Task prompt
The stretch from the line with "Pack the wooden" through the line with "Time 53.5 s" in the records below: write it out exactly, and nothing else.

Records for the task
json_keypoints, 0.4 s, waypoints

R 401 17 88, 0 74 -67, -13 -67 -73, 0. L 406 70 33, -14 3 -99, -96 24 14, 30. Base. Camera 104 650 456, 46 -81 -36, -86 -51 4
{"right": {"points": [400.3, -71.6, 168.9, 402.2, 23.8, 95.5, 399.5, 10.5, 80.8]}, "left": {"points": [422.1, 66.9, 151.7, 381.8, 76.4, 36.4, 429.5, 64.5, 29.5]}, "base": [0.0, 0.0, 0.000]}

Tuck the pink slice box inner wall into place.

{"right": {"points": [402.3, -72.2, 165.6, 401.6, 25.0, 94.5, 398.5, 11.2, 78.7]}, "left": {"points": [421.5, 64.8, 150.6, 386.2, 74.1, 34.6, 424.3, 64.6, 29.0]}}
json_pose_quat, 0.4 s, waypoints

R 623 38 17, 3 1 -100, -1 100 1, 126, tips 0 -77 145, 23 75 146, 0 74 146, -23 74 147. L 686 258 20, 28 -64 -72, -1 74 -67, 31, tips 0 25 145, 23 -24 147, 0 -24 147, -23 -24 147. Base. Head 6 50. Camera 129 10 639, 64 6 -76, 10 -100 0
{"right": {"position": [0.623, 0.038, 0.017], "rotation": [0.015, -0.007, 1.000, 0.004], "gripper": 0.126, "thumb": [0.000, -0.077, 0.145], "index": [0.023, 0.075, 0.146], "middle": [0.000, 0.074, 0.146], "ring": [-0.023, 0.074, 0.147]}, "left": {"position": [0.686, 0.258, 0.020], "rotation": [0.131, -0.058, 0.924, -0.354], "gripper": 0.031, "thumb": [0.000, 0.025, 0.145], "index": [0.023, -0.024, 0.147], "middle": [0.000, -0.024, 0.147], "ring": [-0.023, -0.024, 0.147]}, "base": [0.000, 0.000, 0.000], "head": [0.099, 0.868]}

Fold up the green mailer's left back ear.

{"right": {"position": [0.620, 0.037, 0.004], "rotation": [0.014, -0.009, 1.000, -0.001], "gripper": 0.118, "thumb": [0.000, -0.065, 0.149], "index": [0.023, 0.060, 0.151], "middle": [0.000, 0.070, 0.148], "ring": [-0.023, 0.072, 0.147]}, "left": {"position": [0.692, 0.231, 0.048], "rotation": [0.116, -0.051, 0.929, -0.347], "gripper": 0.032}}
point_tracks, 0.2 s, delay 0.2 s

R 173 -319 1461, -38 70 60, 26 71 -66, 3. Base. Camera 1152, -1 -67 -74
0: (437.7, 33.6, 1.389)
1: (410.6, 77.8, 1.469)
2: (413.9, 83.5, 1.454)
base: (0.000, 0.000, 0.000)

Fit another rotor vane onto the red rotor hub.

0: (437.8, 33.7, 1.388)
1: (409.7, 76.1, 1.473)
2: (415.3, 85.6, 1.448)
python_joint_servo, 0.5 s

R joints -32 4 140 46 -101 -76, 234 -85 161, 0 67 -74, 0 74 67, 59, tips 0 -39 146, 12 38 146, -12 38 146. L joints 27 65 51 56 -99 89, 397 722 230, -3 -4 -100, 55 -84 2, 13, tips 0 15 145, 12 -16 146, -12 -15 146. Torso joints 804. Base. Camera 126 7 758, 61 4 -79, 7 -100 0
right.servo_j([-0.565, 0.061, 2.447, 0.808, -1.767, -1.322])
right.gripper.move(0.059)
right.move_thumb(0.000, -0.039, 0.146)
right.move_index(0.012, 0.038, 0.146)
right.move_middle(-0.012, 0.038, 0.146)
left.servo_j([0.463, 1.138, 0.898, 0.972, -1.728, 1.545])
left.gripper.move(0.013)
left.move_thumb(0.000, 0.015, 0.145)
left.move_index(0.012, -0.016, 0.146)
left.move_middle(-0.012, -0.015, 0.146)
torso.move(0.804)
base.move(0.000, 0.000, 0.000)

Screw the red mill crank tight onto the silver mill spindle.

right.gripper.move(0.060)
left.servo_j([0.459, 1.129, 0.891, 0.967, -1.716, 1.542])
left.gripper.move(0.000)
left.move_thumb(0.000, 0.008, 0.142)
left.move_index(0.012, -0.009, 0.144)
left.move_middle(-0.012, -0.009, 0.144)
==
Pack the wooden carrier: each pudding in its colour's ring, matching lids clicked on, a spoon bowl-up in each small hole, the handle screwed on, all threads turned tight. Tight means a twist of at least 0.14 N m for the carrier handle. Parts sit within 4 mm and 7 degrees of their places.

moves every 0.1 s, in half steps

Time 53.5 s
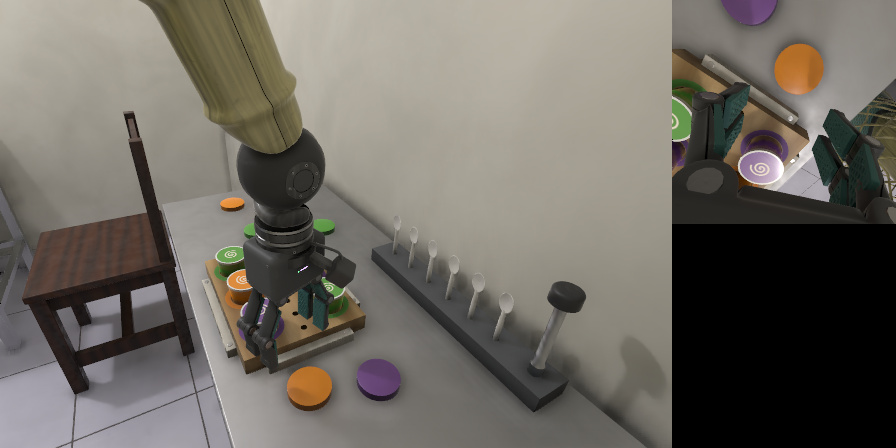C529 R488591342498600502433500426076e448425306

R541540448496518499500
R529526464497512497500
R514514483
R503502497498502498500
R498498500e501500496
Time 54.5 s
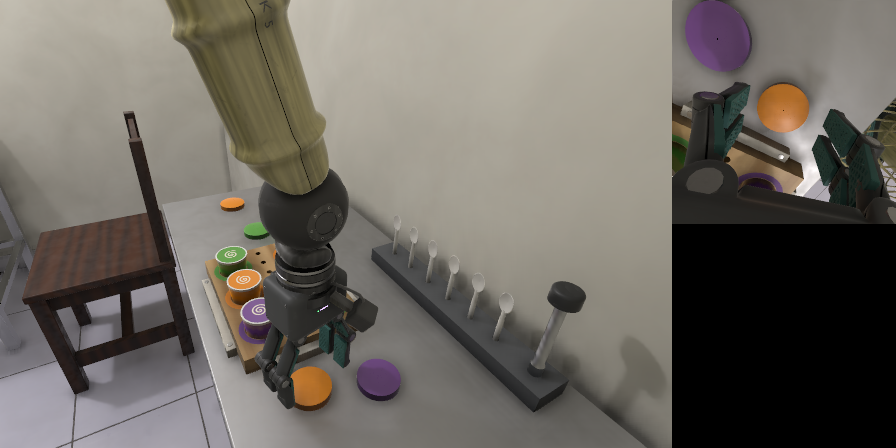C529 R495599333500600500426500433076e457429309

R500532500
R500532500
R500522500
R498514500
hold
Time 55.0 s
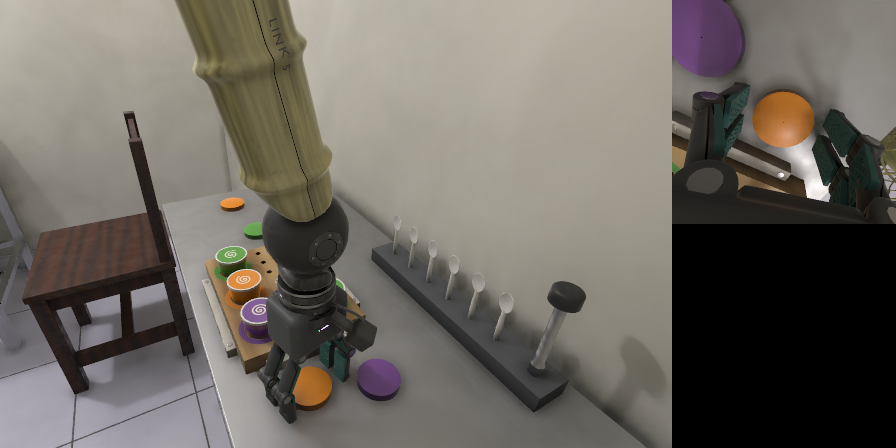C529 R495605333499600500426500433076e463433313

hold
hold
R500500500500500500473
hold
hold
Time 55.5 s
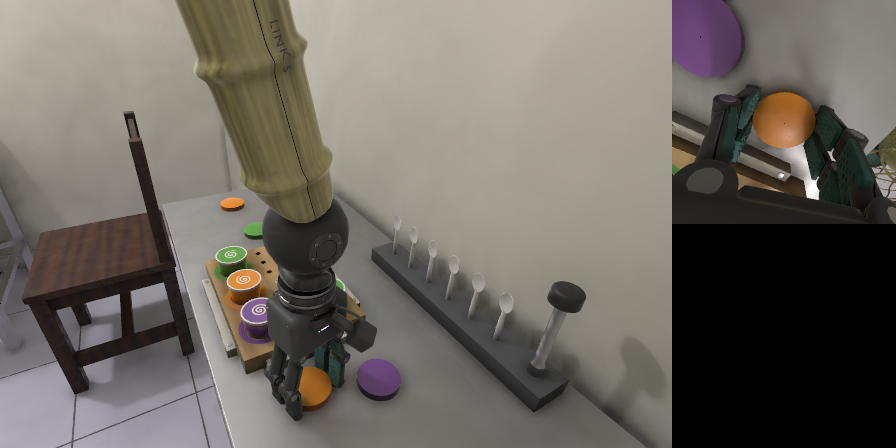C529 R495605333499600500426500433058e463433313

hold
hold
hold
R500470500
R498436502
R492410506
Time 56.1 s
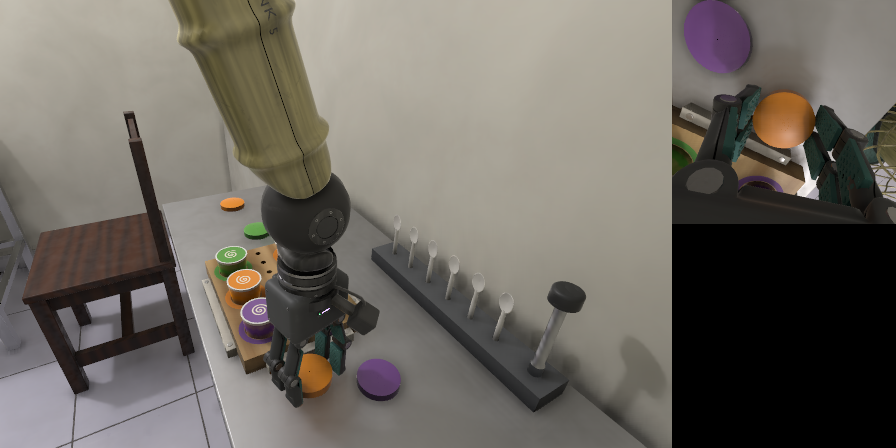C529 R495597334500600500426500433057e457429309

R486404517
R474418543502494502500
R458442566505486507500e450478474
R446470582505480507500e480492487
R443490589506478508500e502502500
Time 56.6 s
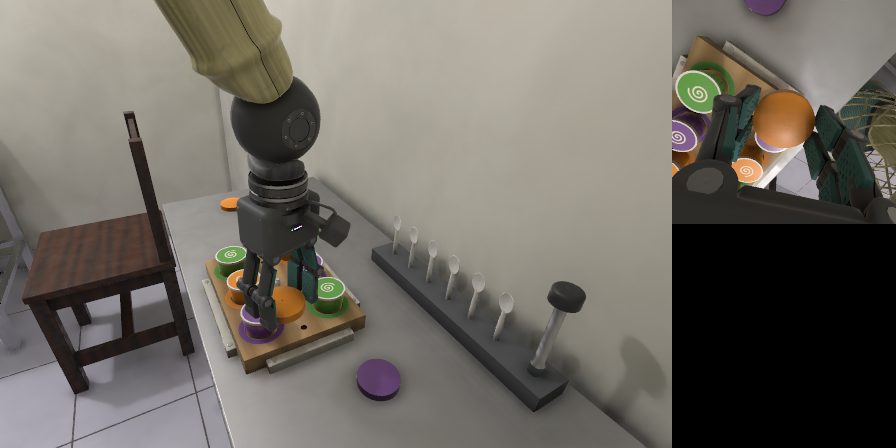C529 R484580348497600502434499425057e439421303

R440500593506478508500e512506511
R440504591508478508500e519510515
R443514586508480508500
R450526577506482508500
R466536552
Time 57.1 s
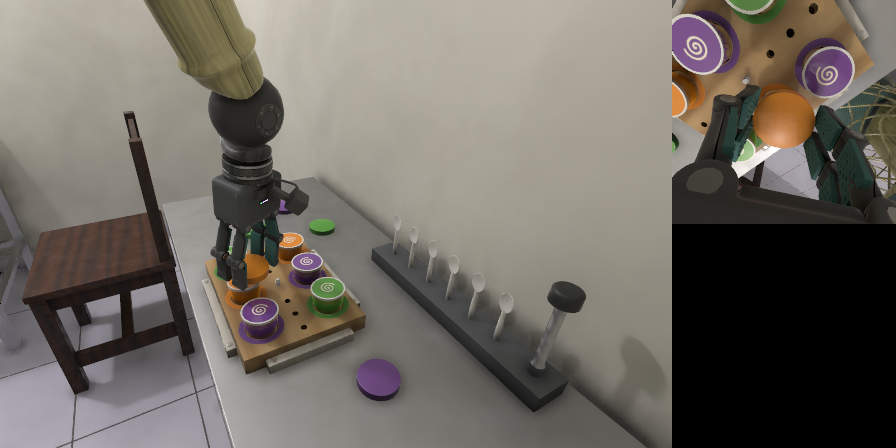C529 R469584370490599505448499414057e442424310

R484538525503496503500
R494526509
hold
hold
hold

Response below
Pack the wooden carrier: each pudding in its colour's ring, matching lids clicked on, a spoon bowl-up in each small hole, the handle screwed on, all threads turned tight. Tight means a twist of at least 0.14 N m for the carrier handle. Parts sit within 4 mm and 7 degrees of their places.

moves every 0.1 s, in half steps

Time 53.5 s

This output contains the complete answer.